Dal giorno del sequestro della figlia, il 26 novembre del 1978, a oggi Estela è sempre stata in prima fila, figura preponderante dell’Associazione Abuelas de Plaza de Mayo, un’organizzazione unica al mondo per almeno due ragioni: l’incessante ricerca di tutti i bambini sottratti in quel periodo nefasto, restituendo la vera identità a 122 nati nelle stanze dei burocrati del dolore, dell’orrore, e la costruzione di un processo storico di verità, memoria e giustizia che non ha eguali.

A maggio in Argentina si è assistito a un’imponente mobilitazione popolare anche nelle piazze contro una sentenza della Corte Suprema che aprirebbe le porte all’impunità per tutti gli assassini condannati, i quali potrebbero chiedere la riduzione della pena che la Corte ha già concesso a Luis Muiño. Nei giorni delle proteste a Buenos Aires c’era anche il Presidente della Repubblica Mattarella, il quale ha reso omaggio ai desaparecidos con il rituale lancio di fiori sulle acque del Rio de La Plata. Vera Vigevani Jarach, madre di Franca Jarach che, appena diciottenne, fu una fra le trentamila vittime desaparecidas della dittatura civico-militare argentina, gli ha consegnato una lettera nella quale si legge:

“Oggi, e dopo 40 anni di pacifico ma perseverante impegno, noi, Madri e Nonne della Plaza de Mayo, i familiari dei desaparecidos e tutti gli altri organismi che per i diritti umani da sempre hanno lottato, abbiamo finalmente avuto in parte giustizia con i processi e le condanne per i colpevoli di questi crimini contro l’umanità.

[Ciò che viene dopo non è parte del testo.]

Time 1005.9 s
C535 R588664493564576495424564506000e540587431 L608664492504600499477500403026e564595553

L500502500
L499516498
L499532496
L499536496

Oggi, però, siamo molto tristi e preoccupati per una decisione della Corte Suprema che permetterebbe a questi criminali di beneficiare di una forte riduzione delle pene, cosa che ci porterebbe al rischio di incontrarli per strada. Loro, i torturatori, gli assassini dei nostri figli.

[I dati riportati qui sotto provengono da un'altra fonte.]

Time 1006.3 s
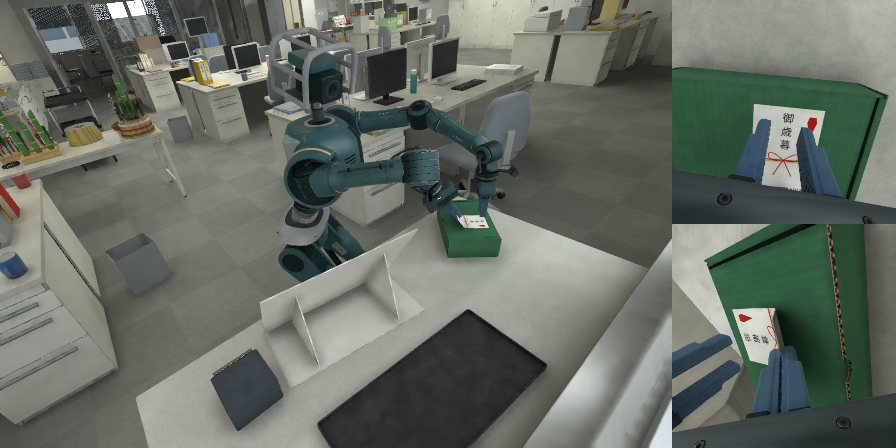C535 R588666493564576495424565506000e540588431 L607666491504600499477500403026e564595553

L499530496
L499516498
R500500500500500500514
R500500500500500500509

Tutto questo non rappresenta solo una marcia indietro verso l’impunità, non solo un colpo tremendo per tutta la società argentina, ma, trattandosi di crimini contro l’umanità, è un’offesa e una minaccia per tutto il mondo».

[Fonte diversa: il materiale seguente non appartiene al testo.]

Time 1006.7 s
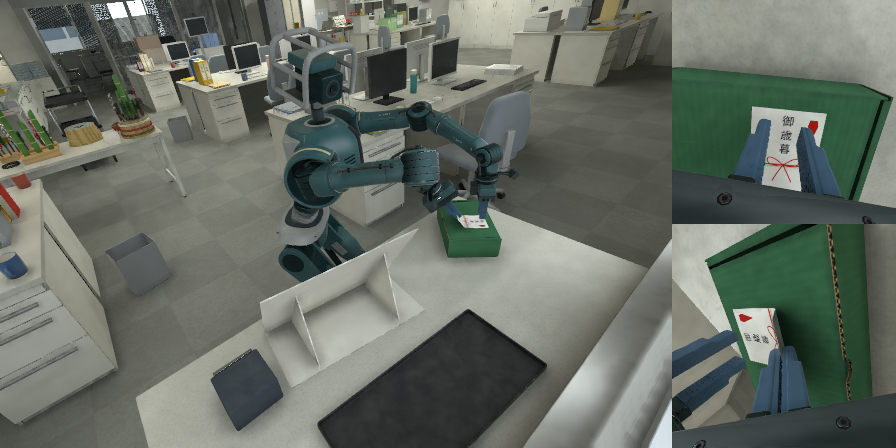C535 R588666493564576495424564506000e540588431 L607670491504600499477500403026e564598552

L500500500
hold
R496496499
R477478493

La sentenza, definita “del 2×1” – che dopo la reazione anche del legislatore non dovrebbe avere gli effetti temuti – si inserisce in un contesto critico emerso fin dal successo elettorale del Presidente Mauricio Macri. Dalle dichiarazioni ad alcuni provvedimenti è stato da subito percepito in modo particolare l’indebolimento del sostegno politico al processo di memoria, verdad y justicia.

“Il governo di Macri ha condotto battaglie concrete per lo svuotamento o la paralisi di organi dedicati alla ricerca di crimini contro l’umanità, ma ha anche compiuto gesti che mirano a una regressione nella battaglia culturale per la memoria” dice Estela de Carlotto. “Alcuni ministri negano che i desaparecidos siano stati trentamila, vari funzionari si mostrano vicini a familiari di condannati per delitti di lesa umanità, lasciando intendere che si tratta di vittime della “sovversione”, come se in Argentina ci fosse stata una guerra civile invece del terrorismo di Stato. Tali gesti danno la possibilità a chi nega che in Argentina ci fu un genocidio di riproporre la teoria dei due demoni, teoria che la giustizia argentina ha demolito mediante numerosi processi in tutto il Paese e nel resto del mondo.”